Ha iniciado lo que oficialmente, en el calendario escolar, se denomina: “Vacaciones de Semana Santa”. Arranca en medio de una contingencia que, al menos en teoría, nos debe obligar a reorganizar lo planeado para estas fechas. La cancelación de reservaciones genera descontento y pérdidas al usuario y al prestador de servicios, aun así, la consigna en estos momentos es evitar correr riesgos innecesarios para la salud y la vida. Es increíble observar el flujo de vehículos que abandonan la Ciudad de México con destino a otros lugares. Muchos viajeros –me atrevo a suponer— van hacia playas, y no dudo que se presentarán altercados cuando los habitantes de las poblaciones vecinas intenten limitarles el acceso. Tal vez muchos de los viajeros no vayan a un hotel, sino a instalar una tienda de campaña. Aun así, ese desplazamiento humano eleva el riesgo de contagio. Van a interactuar con otros viajeros, ya sea de la misma Ciudad de México o de puntos distintos, y al final del día, se van a poner en riesgo de contagio todos, comenzando por ellos mismos y sus familias. Si van a llegar a casa de parientes o amigos, reza el mismo principio, está habiendo interacción entre personas de un punto geográfico y de otro, lo que dispara las posibilidades de esparcir el virus.

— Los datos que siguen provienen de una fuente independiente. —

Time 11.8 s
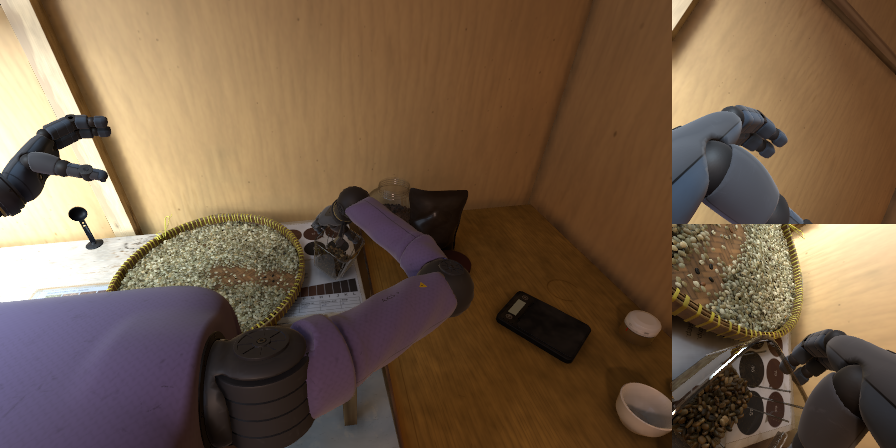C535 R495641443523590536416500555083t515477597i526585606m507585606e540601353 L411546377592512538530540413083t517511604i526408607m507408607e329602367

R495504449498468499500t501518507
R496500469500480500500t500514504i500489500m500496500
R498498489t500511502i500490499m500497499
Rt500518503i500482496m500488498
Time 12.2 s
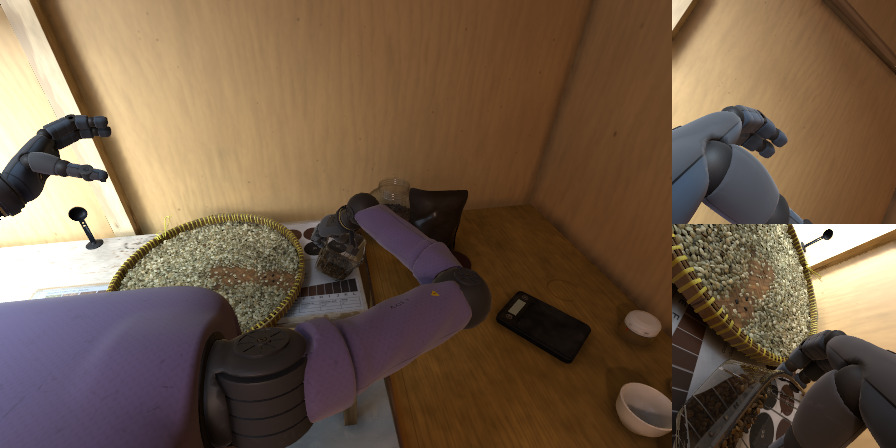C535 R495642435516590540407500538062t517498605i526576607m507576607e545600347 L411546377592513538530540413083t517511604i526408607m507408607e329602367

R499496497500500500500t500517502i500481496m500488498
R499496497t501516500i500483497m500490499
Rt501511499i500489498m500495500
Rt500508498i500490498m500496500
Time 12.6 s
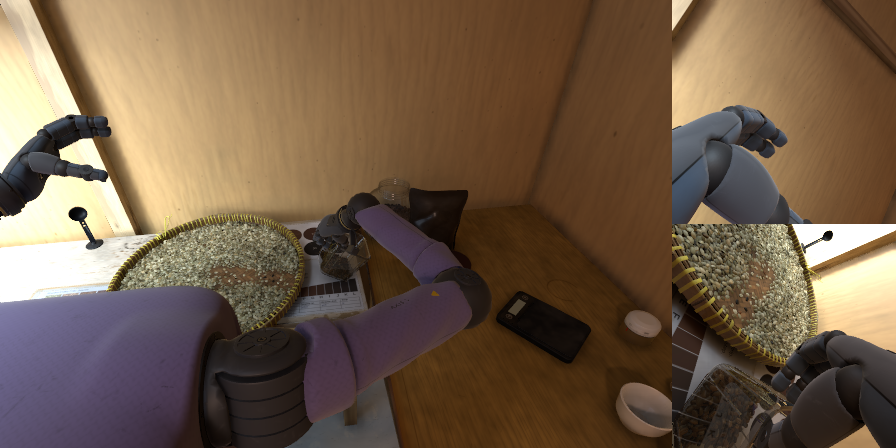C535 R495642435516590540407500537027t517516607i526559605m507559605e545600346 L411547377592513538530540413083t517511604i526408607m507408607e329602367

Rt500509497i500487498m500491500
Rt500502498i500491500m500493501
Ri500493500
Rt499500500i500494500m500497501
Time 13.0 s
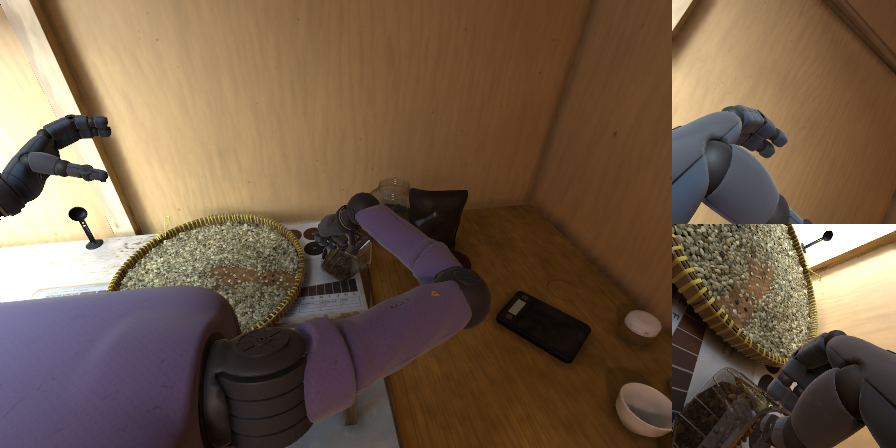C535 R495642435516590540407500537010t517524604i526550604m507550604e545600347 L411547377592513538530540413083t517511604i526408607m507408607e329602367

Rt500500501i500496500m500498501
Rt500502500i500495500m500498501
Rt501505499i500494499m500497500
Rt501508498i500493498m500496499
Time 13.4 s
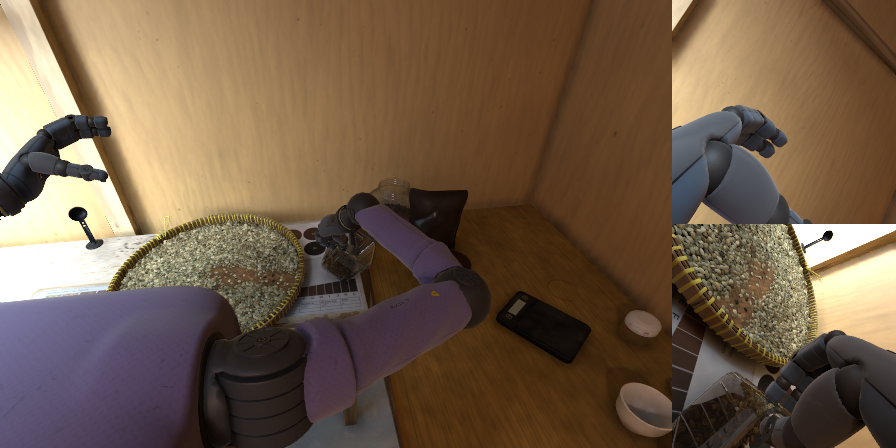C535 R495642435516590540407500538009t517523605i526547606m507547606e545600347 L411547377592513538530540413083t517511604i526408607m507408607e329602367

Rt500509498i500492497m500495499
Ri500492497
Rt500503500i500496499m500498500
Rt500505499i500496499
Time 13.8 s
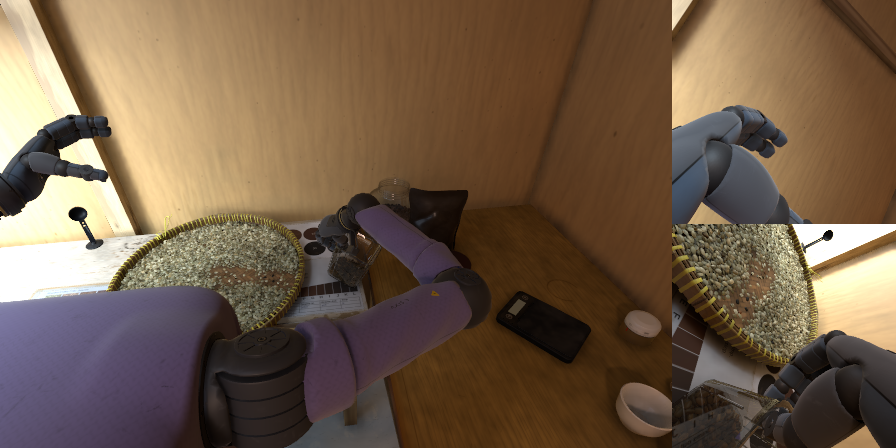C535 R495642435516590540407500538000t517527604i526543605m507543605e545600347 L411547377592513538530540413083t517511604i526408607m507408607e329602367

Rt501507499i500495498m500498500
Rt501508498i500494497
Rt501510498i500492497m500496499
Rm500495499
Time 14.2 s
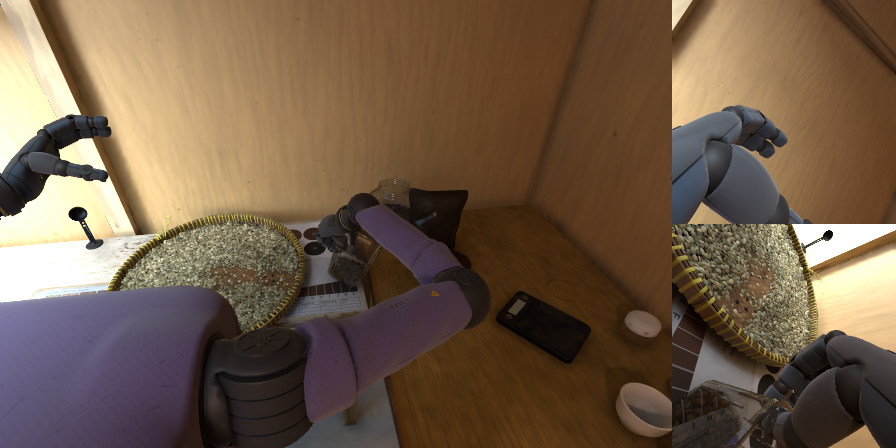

Viene a explicar lo anterior ese pensamiento mágico tan nuestro: dentro de mi vehículo decreto que no pasará nada, que tendré mucho cuidado, al cabo somos nada más mi familia y yo los que dejamos la ciudad de México para aprovechar “las vacaciones”. Y lo mismo dice cada uno de los ocupantes de los vehículos que viajan delante, detrás y a los lados del mío. Hago como que no los veo, porque no me conviene hacerlo. Sucede como cuando tiramos a la vía pública una bolsa vacía de frituras, o un envase de plástico, y nos justificamos diciendo “qué tanto es tantito”.
En el caso del COVID-19, estamos hablando de una enfermedad capaz de matar a un individuo en 24 horas, para la cual no hay tratamiento todavía. No existe mantra, oración, estampita o relicario capaz de protegernos. Frente a la pandemia, dejarnos llevar por el pensamiento mágico es subirnos a la cuerda floja a 20 metros y sin red. Es asunto de vida o muerte, y la muerte sí llega. El virus es tan pequeño que no lo percibimos; es capaz de llegar a nuestro organismo de diversas formas, con un mismo resultado, que en muchos casos es fatal.
Hay –en todos los niveles– quienes no han comprendido la magnitud del problema, y el hecho de que no hay suficiencia de recursos humanos, materiales e institucionales para atender todos los casos como éstos lo requieren. La forma de salir mejor librados del problema es evitando que se dispare el número de casos, de modo que los recursos existentes en un momento dado consigan cubrir las necesidades de abasto.
#QuédateEnCasa: No es una simpleza. No es un capricho del subsecretario de Salud. Es una forma de no morir nosotros, de prevenir que mueran nuestros seres queridos. Es desterrar la más absurda de las suposiciones, esa que nos lleva a imaginar que, por encima de nuestra negligencia, el cielo se encargará de protegernos.